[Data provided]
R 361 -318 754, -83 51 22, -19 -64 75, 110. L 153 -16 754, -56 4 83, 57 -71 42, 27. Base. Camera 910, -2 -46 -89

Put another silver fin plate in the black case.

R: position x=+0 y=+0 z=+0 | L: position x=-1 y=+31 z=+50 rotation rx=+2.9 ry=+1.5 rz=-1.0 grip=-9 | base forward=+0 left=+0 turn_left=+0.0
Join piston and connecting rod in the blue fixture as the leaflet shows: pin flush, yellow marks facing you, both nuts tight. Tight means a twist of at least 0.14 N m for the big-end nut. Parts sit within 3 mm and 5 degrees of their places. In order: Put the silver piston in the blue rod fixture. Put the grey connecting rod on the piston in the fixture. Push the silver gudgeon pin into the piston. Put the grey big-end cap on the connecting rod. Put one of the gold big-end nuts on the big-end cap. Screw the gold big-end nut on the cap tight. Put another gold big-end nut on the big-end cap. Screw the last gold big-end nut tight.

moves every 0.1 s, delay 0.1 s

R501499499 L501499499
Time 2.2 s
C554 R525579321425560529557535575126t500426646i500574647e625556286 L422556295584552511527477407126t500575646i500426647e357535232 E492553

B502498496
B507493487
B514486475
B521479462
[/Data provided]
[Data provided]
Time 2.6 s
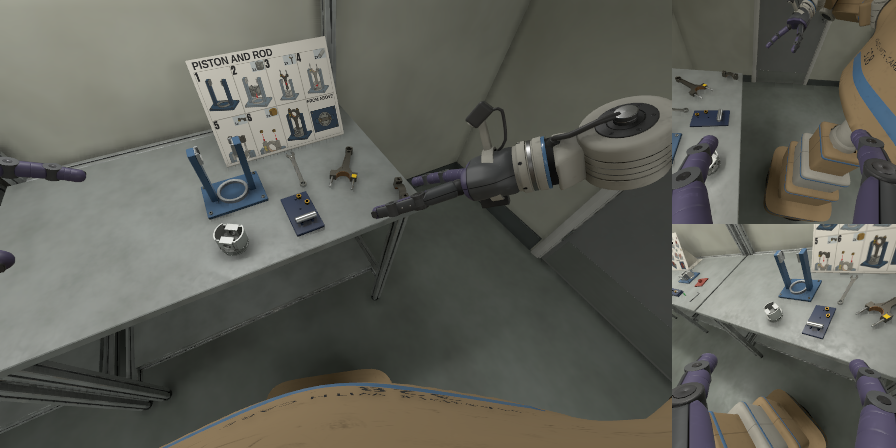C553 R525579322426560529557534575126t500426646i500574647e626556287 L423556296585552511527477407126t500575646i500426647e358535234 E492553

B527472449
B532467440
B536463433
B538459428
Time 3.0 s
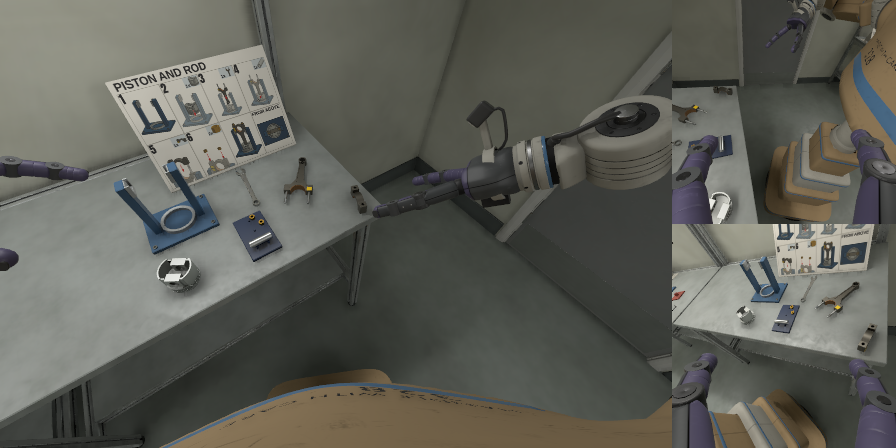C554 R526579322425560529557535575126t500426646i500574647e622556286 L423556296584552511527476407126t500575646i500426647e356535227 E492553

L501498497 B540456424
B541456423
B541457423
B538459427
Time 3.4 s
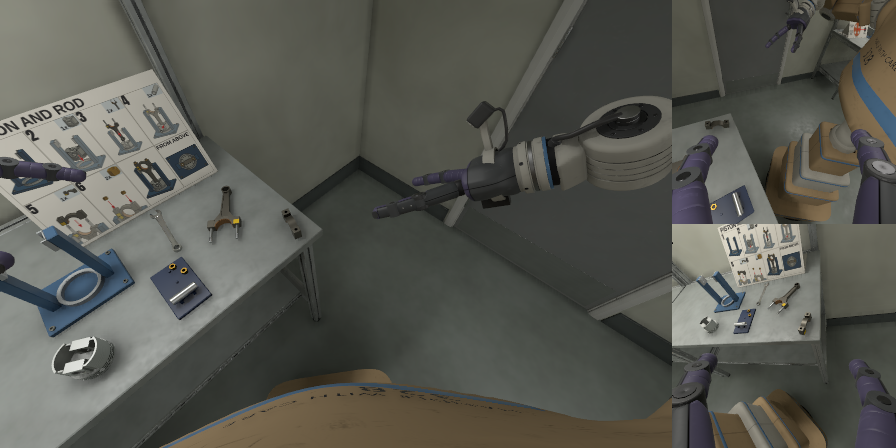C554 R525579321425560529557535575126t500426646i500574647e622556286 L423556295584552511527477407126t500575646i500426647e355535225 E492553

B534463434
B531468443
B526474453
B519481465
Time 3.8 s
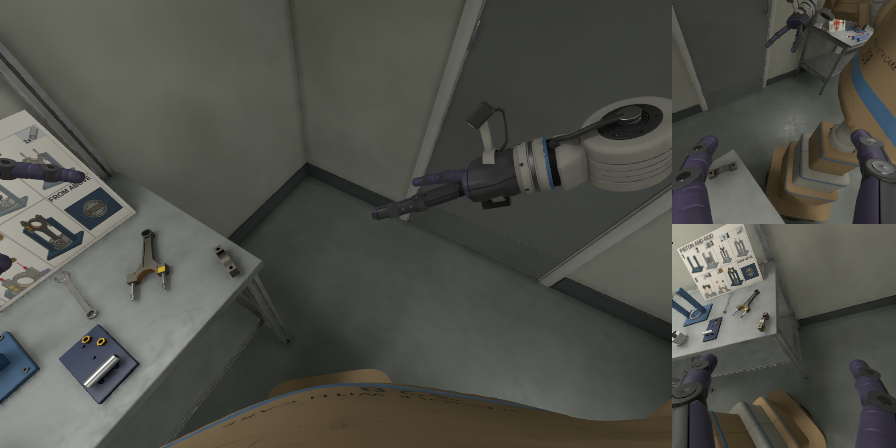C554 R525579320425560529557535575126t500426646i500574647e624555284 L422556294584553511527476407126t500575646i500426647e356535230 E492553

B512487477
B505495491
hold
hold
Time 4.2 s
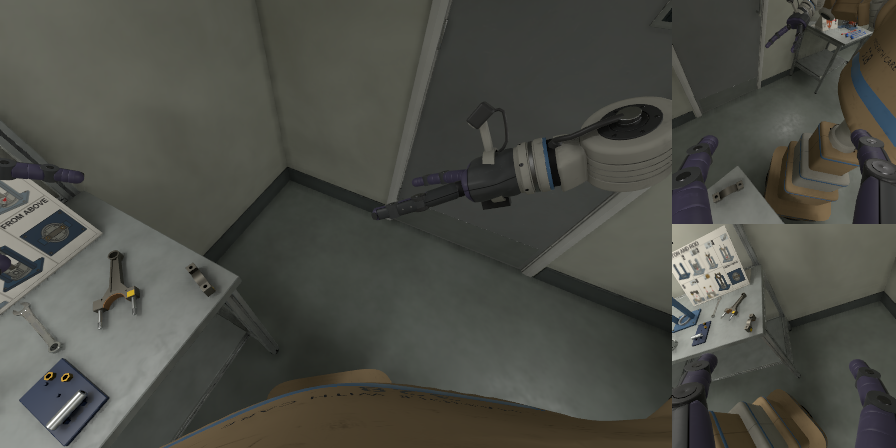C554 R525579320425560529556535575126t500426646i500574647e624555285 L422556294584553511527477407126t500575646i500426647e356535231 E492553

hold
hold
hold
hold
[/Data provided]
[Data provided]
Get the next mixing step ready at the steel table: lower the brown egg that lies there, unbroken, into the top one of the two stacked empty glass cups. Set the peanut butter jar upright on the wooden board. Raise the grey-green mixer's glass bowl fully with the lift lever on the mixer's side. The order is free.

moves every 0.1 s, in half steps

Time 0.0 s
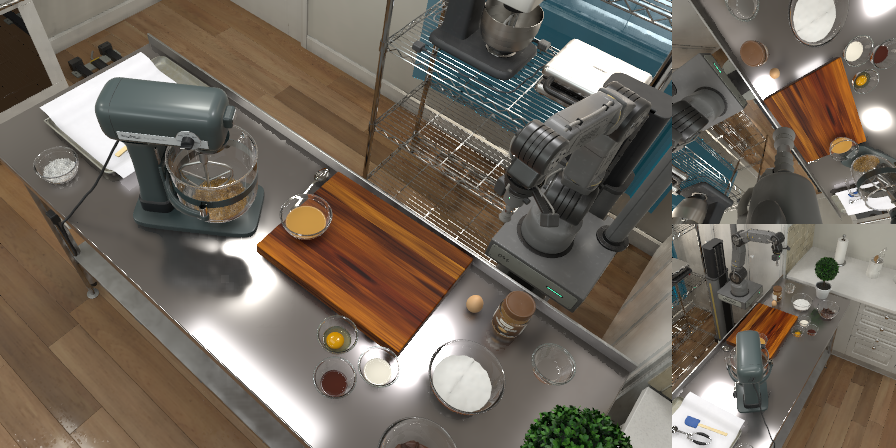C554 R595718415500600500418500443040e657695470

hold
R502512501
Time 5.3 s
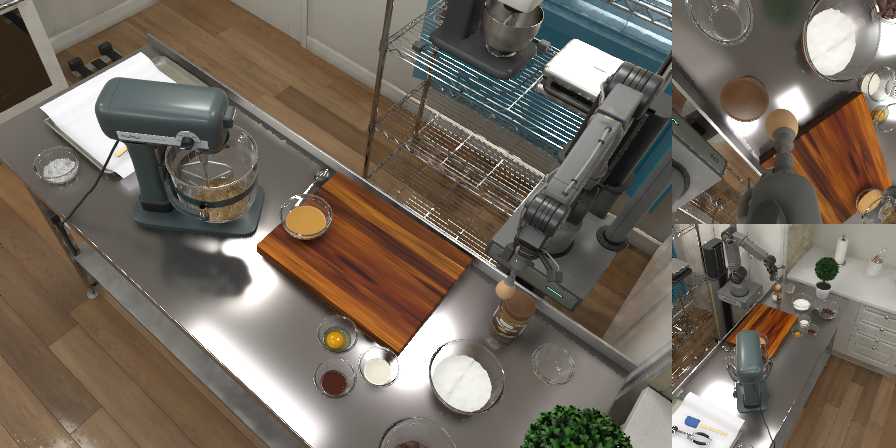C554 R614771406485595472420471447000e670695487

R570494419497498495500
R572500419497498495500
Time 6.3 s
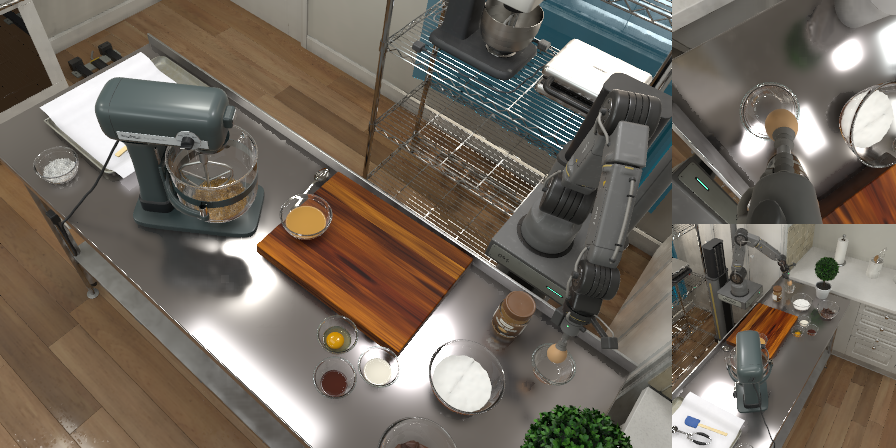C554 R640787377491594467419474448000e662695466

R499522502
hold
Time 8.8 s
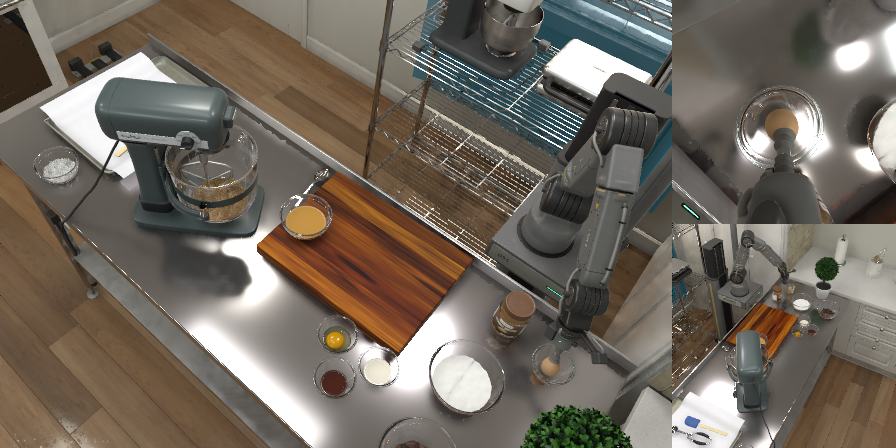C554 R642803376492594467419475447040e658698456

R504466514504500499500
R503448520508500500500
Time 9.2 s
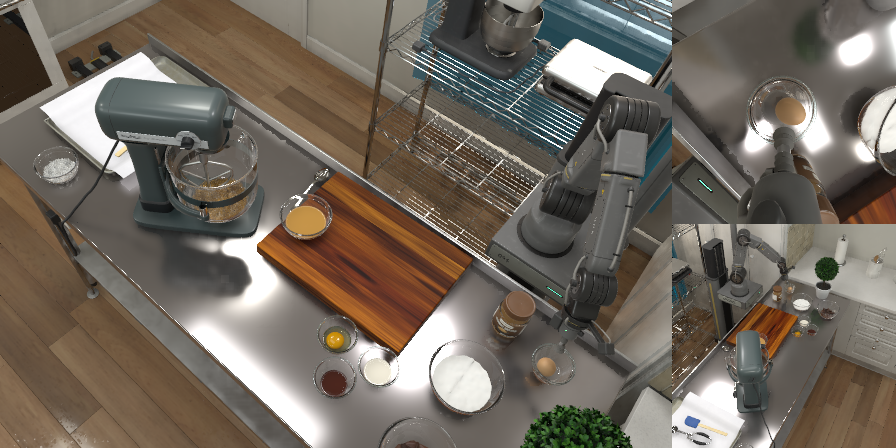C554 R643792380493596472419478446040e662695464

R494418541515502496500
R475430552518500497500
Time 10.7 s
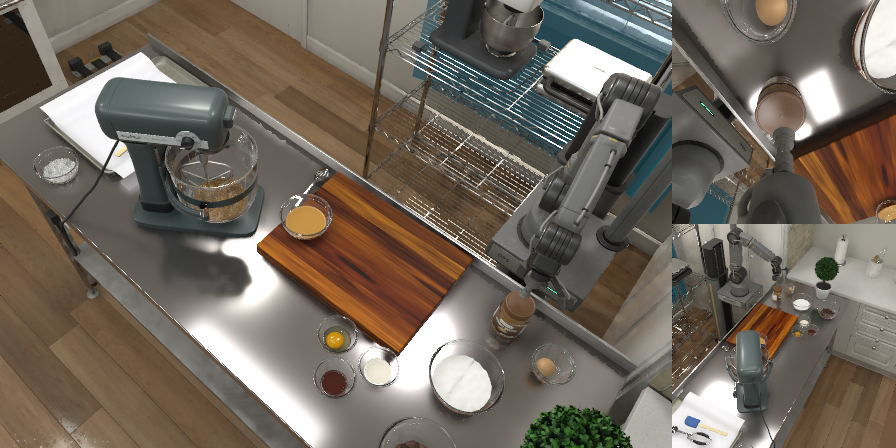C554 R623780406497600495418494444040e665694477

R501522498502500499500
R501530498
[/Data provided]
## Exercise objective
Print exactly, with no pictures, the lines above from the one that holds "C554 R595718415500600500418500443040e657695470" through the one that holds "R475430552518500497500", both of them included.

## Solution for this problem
C554 R595718415500600500418500443040e657695470

hold
R502512501
Time 5.3 s
C554 R614771406485595472420471447000e670695487

R570494419497498495500
R572500419497498495500
Time 6.3 s
C554 R640787377491594467419474448000e662695466

R499522502
hold
Time 8.8 s
C554 R642803376492594467419475447040e658698456

R504466514504500499500
R503448520508500500500
Time 9.2 s
C554 R643792380493596472419478446040e662695464

R494418541515502496500
R475430552518500497500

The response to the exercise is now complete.